A rise in the number of immigrant women having children in Britain may also influence the increase. They are more likely to have health problems that lead to complications in childbirth, and are less likely to attend antenatal appointments.

The figures, compiled by the Confidential Enquiry into Maternal and Child Health, an independent body managed by eight Royal Medical Colleges, are also expected to be higher as they include the deaths of 10 mothers at Northwick Park Hospital between 2002 and 2005. The maternal mortality rate for the unit in west London, which was reprimanded by the Healthcare Commission for a series of failings, was 74.2 per 100,000, during this period ? more than six times the national average of 11.4.

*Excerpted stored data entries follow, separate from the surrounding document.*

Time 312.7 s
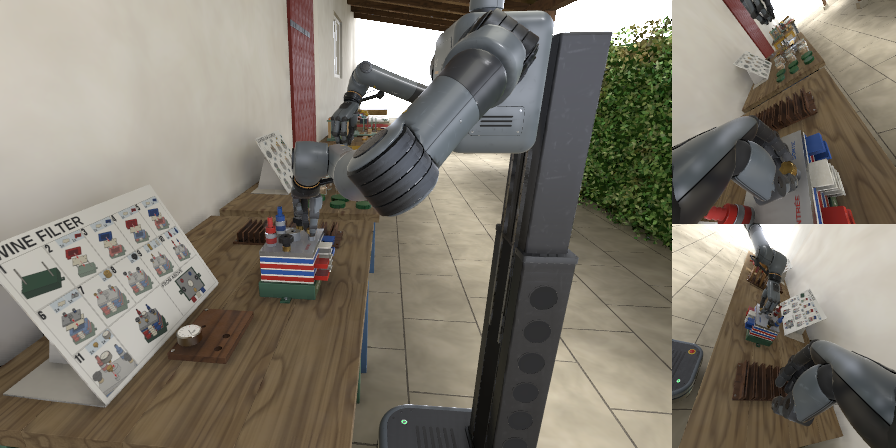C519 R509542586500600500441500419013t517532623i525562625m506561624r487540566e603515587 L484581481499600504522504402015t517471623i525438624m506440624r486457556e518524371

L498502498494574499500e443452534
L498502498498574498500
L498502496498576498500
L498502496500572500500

Some medical staff and patient groups also fear that the NHS policy of encouraging "natural" birth without medical assistance is putting women at increased risk.

Professor James Dornan, the director of foetal medicine at the Royal Maternity hospital in Belfast, said: "Nature dictates that one in every 100 women will die having a baby. The mortality rate in parts of Africa is now about 850 to 1,000 per 100,000.

"I believe in women having choice but it has got to be informed choice."

However, a spokesman for the Department of Health said it did not believe that figures would show an increase in mortality rates and Britain was one of the safest places to have a baby.

She said: "Safety is the NHS's top priority. The UK is one of the safest places in the world to have a baby but we are always striving to be safer."